Veo 3 can generate movies — and soundtracks to associate with them

Google’s newest video-generating AI mannequin, Veo 3, can create audio to associate with the clips that it generates.

On Tuesday through the Google I/O 2025 developer convention, Google unveiled Veo 3, which the corporate claims can generate sound results, background noises, and even dialogue to accompany the movies it creates. Veo 3 additionally improves upon its predecessor, Veo 2, when it comes to the standard of footage it may well generate, Google says.

Veo 3 is accessible starting Tuesday in Google’s Gemini chatbot app for subscribers to Google’s $249.99-per-month AI Extremely plan, the place it may be prompted with textual content or a picture.

“For the primary time, we’re rising from the silent period of video technology,” Demis Hassabis, the CEO of Google DeepMind, Google’s AI R&D division, mentioned throughout a press briefing. “[You can give Veo 3] a immediate describing characters and an surroundings, and counsel dialogue with an outline of the way you need it to sound.”

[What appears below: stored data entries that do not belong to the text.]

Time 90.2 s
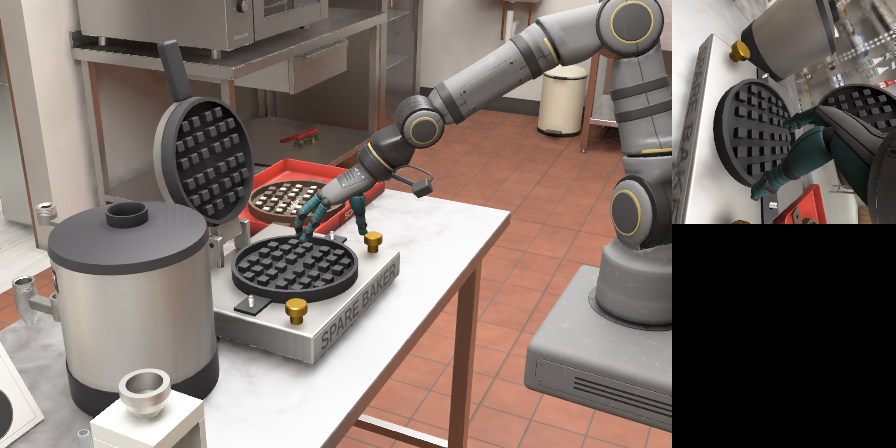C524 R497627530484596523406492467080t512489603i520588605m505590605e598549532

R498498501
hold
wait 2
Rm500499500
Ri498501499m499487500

The huge availability of instruments to construct video turbines has led to such an explosion of suppliers that the house is changing into saturated. Startups together with Runway, Lightricks, Genmo, Pika, Higgsfield, Kling, and Luma, in addition to tech giants akin to OpenAI and Alibaba, are releasing fashions at a quick clip. In lots of circumstances, little distinguishes one mannequin from one other.

Audio output stands to be a giant differentiator for Veo 3, if Google can ship on its guarantees. AI-powered sound-generating instruments aren’t novel, nor are fashions to create video sound effects. However Veo 3 uniquely can perceive the uncooked pixels from its movies and sync generated sounds with clips robotically, per Google.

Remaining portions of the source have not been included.